Reaksi granuloma terjadi sebagai usaha tubuh untuk memmbatasi kehadiran antigen yang
persisiten didalam tubuh, sedangkan reaksi tuberculin merupakan respon imun selular yang
terbatas. Kedua reaksi tersebut dapat terjadi akibat sensitasi terhadap antigen
mikroorganisme yang sama misalnya M tuberkulosiss dan M lepra. Granuloma terjadi pula
pada hipersensitivitas terhadap zerkonium sarkoidosis dan rangsangan bahan non-antigenik
seperti bedak (talcum). Dalam hal ini makrofag tidak dapat memusnahkan benda inorganic
tersebut. Granuloma nonimunologis dapat dibedakan dari yang imunologis oleh karena tidak
mengandung limfosit.
Dalam reaksi granuloma ditemukan sel epiteloid yang diduga berasal dari sel-sel makrofag.
Sel-sel raksasa yang memiliki banyak nucleus disebut sel raksasa langhans. Sel tersebut
mempunyai beberapa nucleus yang tersebar di bagian perifer sel dan oleh karena itu diduga
sel tersebut merupakan hasil diferensiasi terminal sel monosit/makrofag.
Granuloma imonologik ditandai oleh inti yang terdiri atas sel epiteloid dan terkadang
Ditemukan sel raksasa yang dikelilingi oleh ikatan limfosit. Disamping itu dapat ditemukan
fibrosis atau endapan serat kolagen yang terjadi akibat proliferasi fibroblast dan peningkatan
sintesis kolagen . pada beberapa penyakit seperti tuberculosis, di bagian sentral dapat
ditemukan nekrosis dengan hilangnya struktur jaringan.
Sel TH1 berhubungan dengan tuberculosis bentuk ringan oleh karena sitokin TH1
mengerahkan dan mengaktivkan makrofag, menimbulkan terbentuknya granuloma yang
mengandung kuman.

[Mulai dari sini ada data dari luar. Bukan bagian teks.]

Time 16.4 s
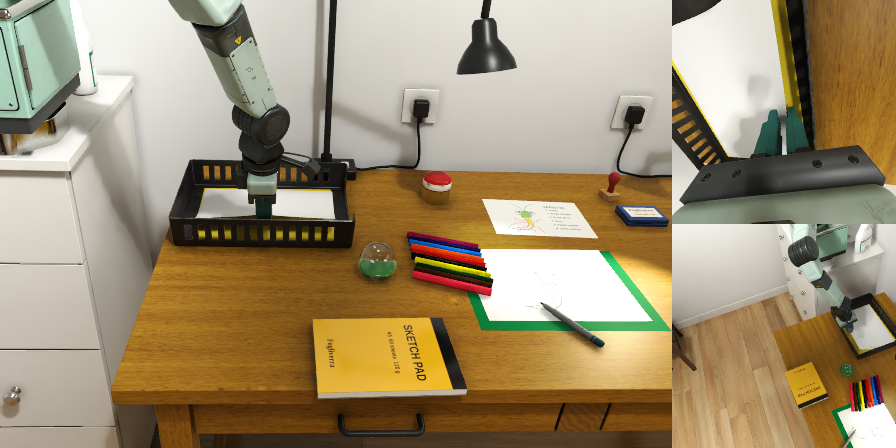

Sel TH1 spesifik diaktifkan oleh kompleks peptide MHC dan
melepaskan sitokin yang bersifat kemotaktik untuk berbagai sel, sitokin TH1 terutama IFN-γ
4. mengaktikan makrofag di jaringan. Dalam bentuk kronik atau hipersensitiitas lambat , terjadi
susunan sel-sel terorganisasi , yang spesifik dengan sel T di perifer dan mengaktifkan
makrofag yang ada di dalam granuloma dan menimbulkan kerusakan jaringan. Beberapa
makrofag berfusi menjadi sel datia dengan banyak nucleus atau berupa sel epiteloid.

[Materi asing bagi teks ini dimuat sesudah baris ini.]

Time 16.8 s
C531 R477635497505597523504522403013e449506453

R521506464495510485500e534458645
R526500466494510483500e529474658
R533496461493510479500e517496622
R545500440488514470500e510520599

B. T cell mediated cytolysis / sitotoksitas sel langsung yang diperantarai oleh sel T CD8+
Dalam T cell mediated cytolysis, kerusakan terjadi melalui sel CD8+/cytotoxic T
Lymphocyte (CTL/Tc) yang langsung membunuh sel sasaran. Penyakit hipersensitifitas selular
diduga merupakan sebab autoimunitas. Oleh karena itu, penyakit yang ditimbulkan oleh reaksi
hipersensitivitas selular cenderung terbatas kepada beberapa organ saja dan biasanya tidak
sistemik. Pada penyakit hepatitis, virus sendiri tidak sitopatik, tetapi kerusakan ditimbulkan oleh
respon CTL terhadapp hepatosit yang terinfeksi. sel CD8+ spesifik untuk antigen atau sel
autologus dapat membunuh sel secara langsung. Pada banyak penyakit autoimun yang terjadi
melalui mekanisme selular, biasanya ditemukan baik sel CD4+ maupun sel CD8+ spesifik untuk
self antigen dan kedua sel tersebut dapat menimbulkan kerusakan.